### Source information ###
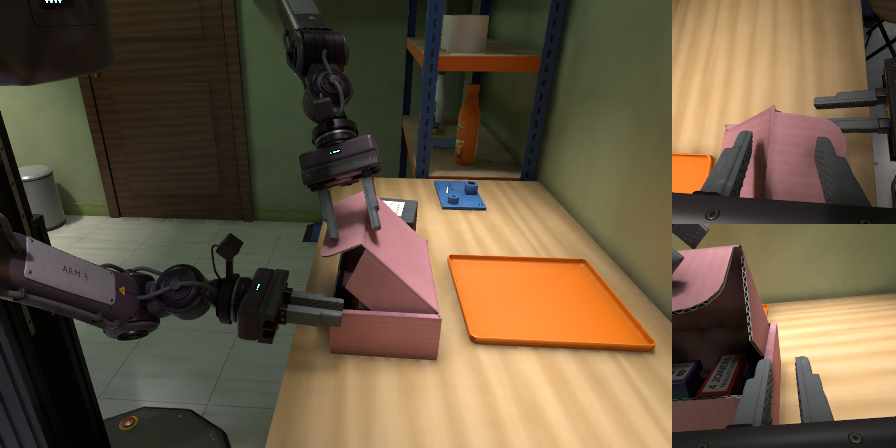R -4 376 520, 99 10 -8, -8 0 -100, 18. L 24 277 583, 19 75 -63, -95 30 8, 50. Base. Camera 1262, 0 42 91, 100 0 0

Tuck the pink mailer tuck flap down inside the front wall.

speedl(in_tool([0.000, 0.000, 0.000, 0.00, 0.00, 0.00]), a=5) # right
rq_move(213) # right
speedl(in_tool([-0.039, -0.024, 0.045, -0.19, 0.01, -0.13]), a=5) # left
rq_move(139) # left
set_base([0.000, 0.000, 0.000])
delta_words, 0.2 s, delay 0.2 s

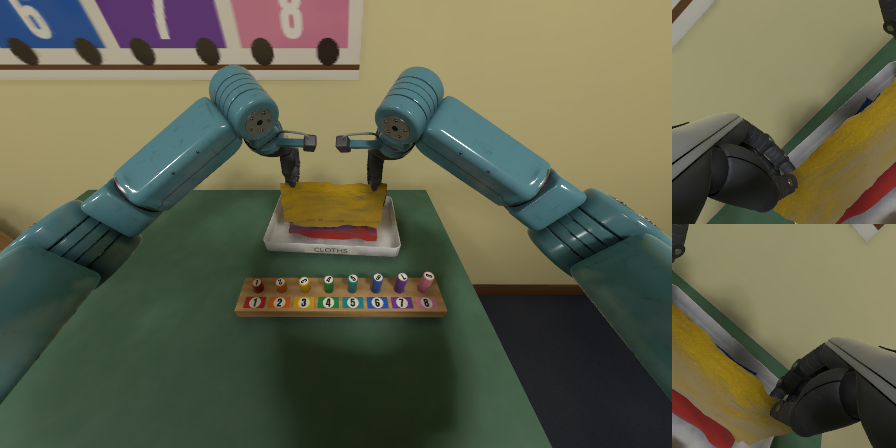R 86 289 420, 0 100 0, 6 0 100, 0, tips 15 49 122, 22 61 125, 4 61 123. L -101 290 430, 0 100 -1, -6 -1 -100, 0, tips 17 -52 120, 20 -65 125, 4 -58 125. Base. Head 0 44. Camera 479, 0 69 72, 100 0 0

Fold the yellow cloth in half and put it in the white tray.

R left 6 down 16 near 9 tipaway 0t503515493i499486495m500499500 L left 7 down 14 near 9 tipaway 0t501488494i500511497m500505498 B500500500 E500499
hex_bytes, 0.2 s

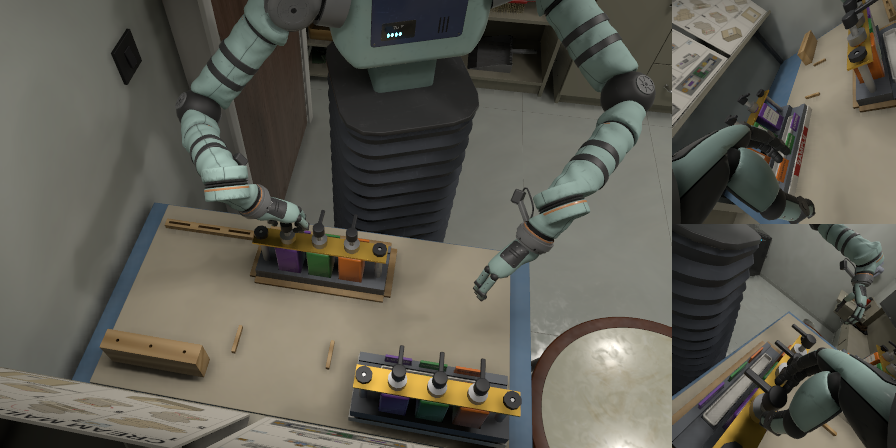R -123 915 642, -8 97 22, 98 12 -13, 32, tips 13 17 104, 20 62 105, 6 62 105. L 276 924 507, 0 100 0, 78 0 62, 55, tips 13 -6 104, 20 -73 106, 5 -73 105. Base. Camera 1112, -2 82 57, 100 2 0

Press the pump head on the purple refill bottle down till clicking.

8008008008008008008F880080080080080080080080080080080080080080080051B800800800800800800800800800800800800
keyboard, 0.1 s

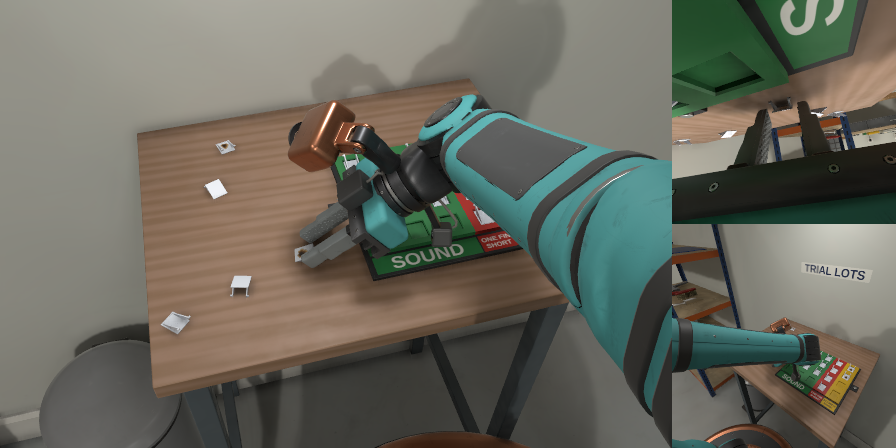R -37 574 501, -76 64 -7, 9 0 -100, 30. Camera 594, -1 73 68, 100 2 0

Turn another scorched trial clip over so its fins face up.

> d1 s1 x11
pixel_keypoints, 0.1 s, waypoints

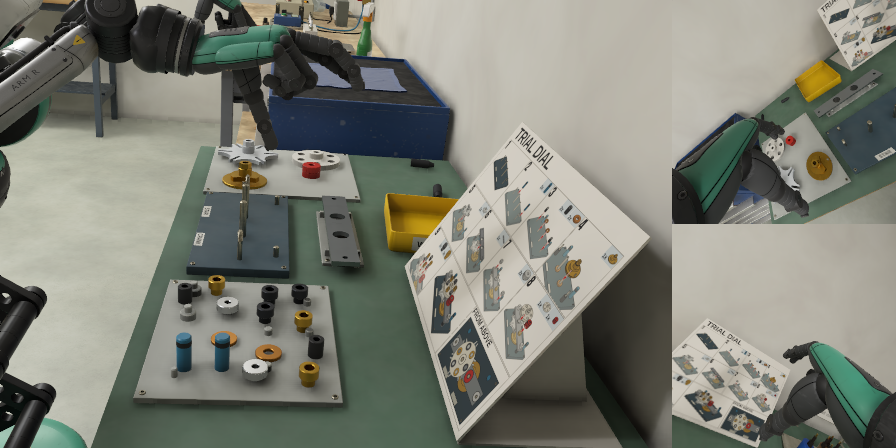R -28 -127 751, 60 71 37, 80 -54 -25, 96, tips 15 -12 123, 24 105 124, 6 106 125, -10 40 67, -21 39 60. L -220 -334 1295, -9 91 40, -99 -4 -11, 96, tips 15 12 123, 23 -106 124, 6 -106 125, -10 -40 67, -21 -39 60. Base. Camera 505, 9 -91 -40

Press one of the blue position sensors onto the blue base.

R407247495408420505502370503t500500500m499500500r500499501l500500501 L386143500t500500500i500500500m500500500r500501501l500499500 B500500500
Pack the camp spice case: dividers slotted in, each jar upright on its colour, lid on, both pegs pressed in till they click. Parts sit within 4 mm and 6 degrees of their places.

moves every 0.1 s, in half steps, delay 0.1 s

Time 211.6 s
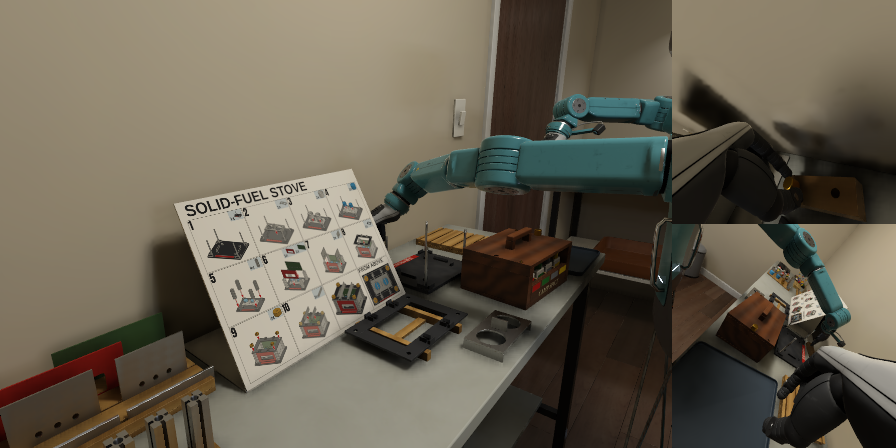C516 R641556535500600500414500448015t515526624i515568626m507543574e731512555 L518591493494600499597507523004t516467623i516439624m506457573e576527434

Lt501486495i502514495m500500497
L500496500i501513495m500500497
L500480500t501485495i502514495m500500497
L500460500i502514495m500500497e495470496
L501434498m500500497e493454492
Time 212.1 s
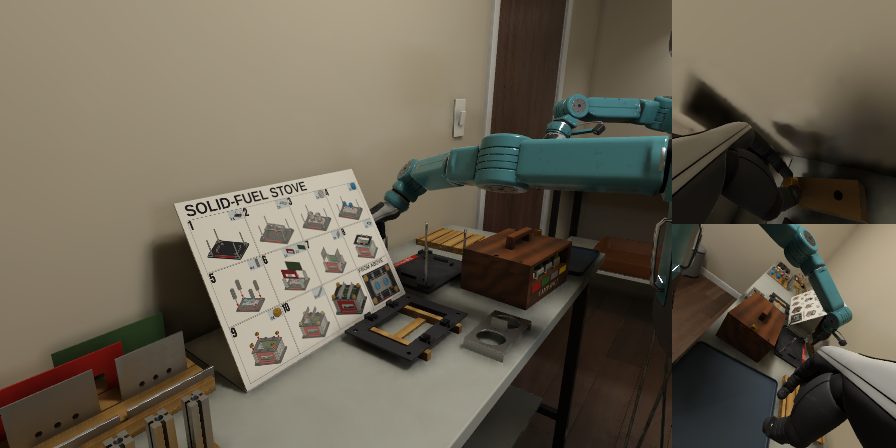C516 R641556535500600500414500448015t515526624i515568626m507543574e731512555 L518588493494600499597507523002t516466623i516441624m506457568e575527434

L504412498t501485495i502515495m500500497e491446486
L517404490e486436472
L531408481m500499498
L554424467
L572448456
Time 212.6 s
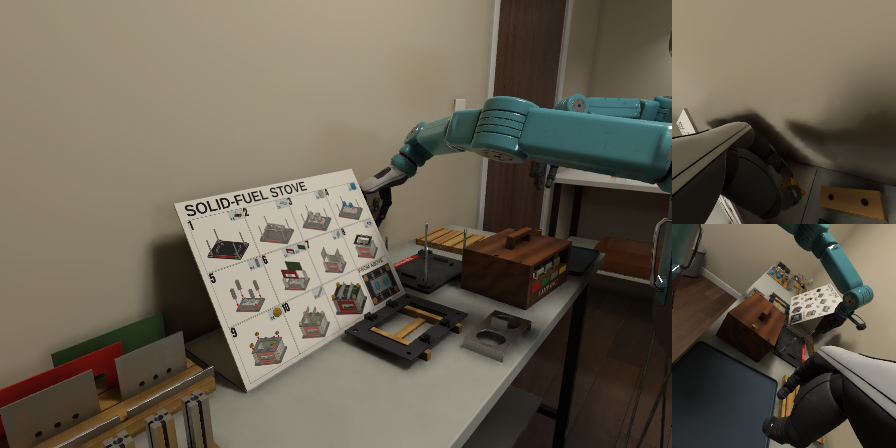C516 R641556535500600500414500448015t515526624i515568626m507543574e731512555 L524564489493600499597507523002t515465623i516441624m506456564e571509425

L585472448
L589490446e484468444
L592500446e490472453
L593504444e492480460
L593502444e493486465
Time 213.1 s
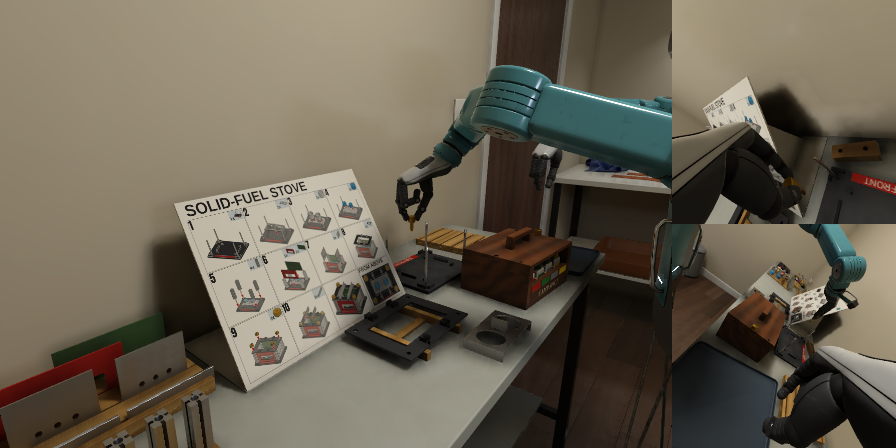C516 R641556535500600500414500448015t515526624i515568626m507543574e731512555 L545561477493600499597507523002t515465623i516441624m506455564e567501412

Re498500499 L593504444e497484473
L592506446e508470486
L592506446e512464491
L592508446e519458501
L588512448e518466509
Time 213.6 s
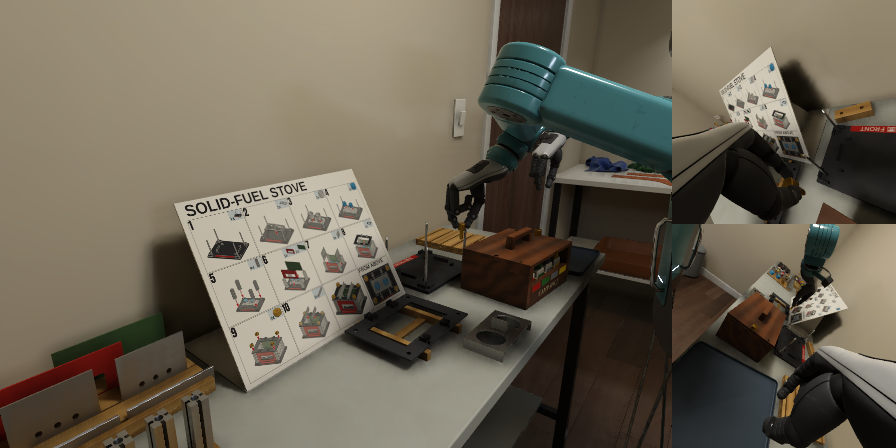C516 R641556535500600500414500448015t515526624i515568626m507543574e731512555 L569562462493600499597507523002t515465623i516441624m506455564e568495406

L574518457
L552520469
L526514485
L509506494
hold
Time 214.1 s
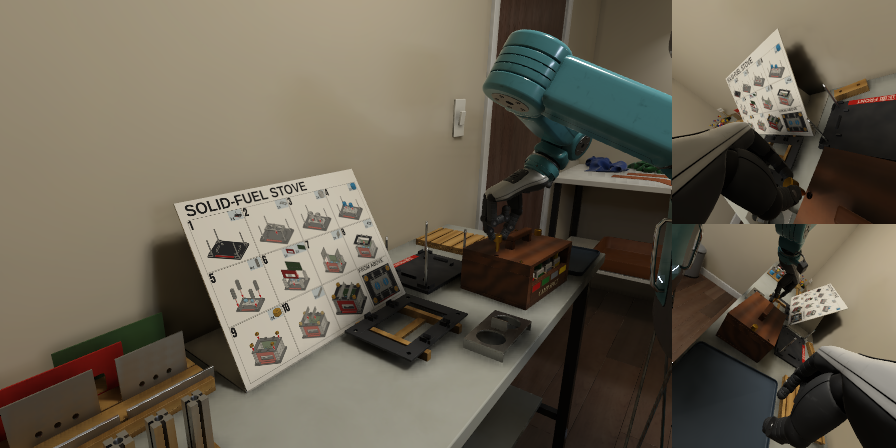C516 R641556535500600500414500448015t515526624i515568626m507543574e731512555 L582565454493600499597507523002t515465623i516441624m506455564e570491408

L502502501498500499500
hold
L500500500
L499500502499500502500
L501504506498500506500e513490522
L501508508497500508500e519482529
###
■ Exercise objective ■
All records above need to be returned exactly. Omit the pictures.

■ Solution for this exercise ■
R -4 376 520, 99 10 -8, -8 0 -100, 18. L 24 277 583, 19 75 -63, -95 30 8, 50. Base. Camera 1262, 0 42 91, 100 0 0

Tuck the pink mailer tuck flap down inside the front wall.

speedl(in_tool([0.000, 0.000, 0.000, 0.00, 0.00, 0.00]), a=5) # right
rq_move(213) # right
speedl(in_tool([-0.039, -0.024, 0.045, -0.19, 0.01, -0.13]), a=5) # left
rq_move(139) # left
set_base([0.000, 0.000, 0.000])
delta_words, 0.2 s, delay 0.2 s

R 86 289 420, 0 100 0, 6 0 100, 0, tips 15 49 122, 22 61 125, 4 61 123. L -101 290 430, 0 100 -1, -6 -1 -100, 0, tips 17 -52 120, 20 -65 125, 4 -58 125. Base. Head 0 44. Camera 479, 0 69 72, 100 0 0

Fold the yellow cloth in half and put it in the white tray.

R left 6 down 16 near 9 tipaway 0t503515493i499486495m500499500 L left 7 down 14 near 9 tipaway 0t501488494i500511497m500505498 B500500500 E500499
hex_bytes, 0.2 s

R -123 915 642, -8 97 22, 98 12 -13, 32, tips 13 17 104, 20 62 105, 6 62 105. L 276 924 507, 0 100 0, 78 0 62, 55, tips 13 -6 104, 20 -73 106, 5 -73 105. Base. Camera 1112, -2 82 57, 100 2 0

Press the pump head on the purple refill bottle down till clicking.

8008008008008008008F880080080080080080080080080080080080080080080051B800800800800800800800800800800800800
keyboard, 0.1 s

R -37 574 501, -76 64 -7, 9 0 -100, 30. Camera 594, -1 73 68, 100 2 0

Turn another scorched trial clip over so its fins face up.

> d1 s1 x11
pixel_keypoints, 0.1 s, waypoints

R -28 -127 751, 60 71 37, 80 -54 -25, 96, tips 15 -12 123, 24 105 124, 6 106 125, -10 40 67, -21 39 60. L -220 -334 1295, -9 91 40, -99 -4 -11, 96, tips 15 12 123, 23 -106 124, 6 -106 125, -10 -40 67, -21 -39 60. Base. Camera 505, 9 -91 -40

Press one of the blue position sensors onto the blue base.

R407247495408420505502370503t500500500m499500500r500499501l500500501 L386143500t500500500i500500500m500500500r500501501l500499500 B500500500
Pack the camp spice case: dividers slotted in, each jar upright on its colour, lid on, both pegs pressed in till they click. Parts sit within 4 mm and 6 degrees of their places.

moves every 0.1 s, in half steps, delay 0.1 s

Time 211.6 s
C516 R641556535500600500414500448015t515526624i515568626m507543574e731512555 L518591493494600499597507523004t516467623i516439624m506457573e576527434

Lt501486495i502514495m500500497
L500496500i501513495m500500497
L500480500t501485495i502514495m500500497
L500460500i502514495m500500497e495470496
L501434498m500500497e493454492
Time 212.1 s
C516 R641556535500600500414500448015t515526624i515568626m507543574e731512555 L518588493494600499597507523002t516466623i516441624m506457568e575527434

L504412498t501485495i502515495m500500497e491446486
L517404490e486436472
L531408481m500499498
L554424467
L572448456
Time 212.6 s
C516 R641556535500600500414500448015t515526624i515568626m507543574e731512555 L524564489493600499597507523002t515465623i516441624m506456564e571509425

L585472448
L589490446e484468444
L592500446e490472453
L593504444e492480460
L593502444e493486465
Time 213.1 s
C516 R641556535500600500414500448015t515526624i515568626m507543574e731512555 L545561477493600499597507523002t515465623i516441624m506455564e567501412

Re498500499 L593504444e497484473
L592506446e508470486
L592506446e512464491
L592508446e519458501
L588512448e518466509
Time 213.6 s
C516 R641556535500600500414500448015t515526624i515568626m507543574e731512555 L569562462493600499597507523002t515465623i516441624m506455564e568495406

L574518457
L552520469
L526514485
L509506494
hold
Time 214.1 s
C516 R641556535500600500414500448015t515526624i515568626m507543574e731512555 L582565454493600499597507523002t515465623i516441624m506455564e570491408

L502502501498500499500
hold
L500500500
L499500502499500502500
L501504506498500506500e513490522
L501508508497500508500e519482529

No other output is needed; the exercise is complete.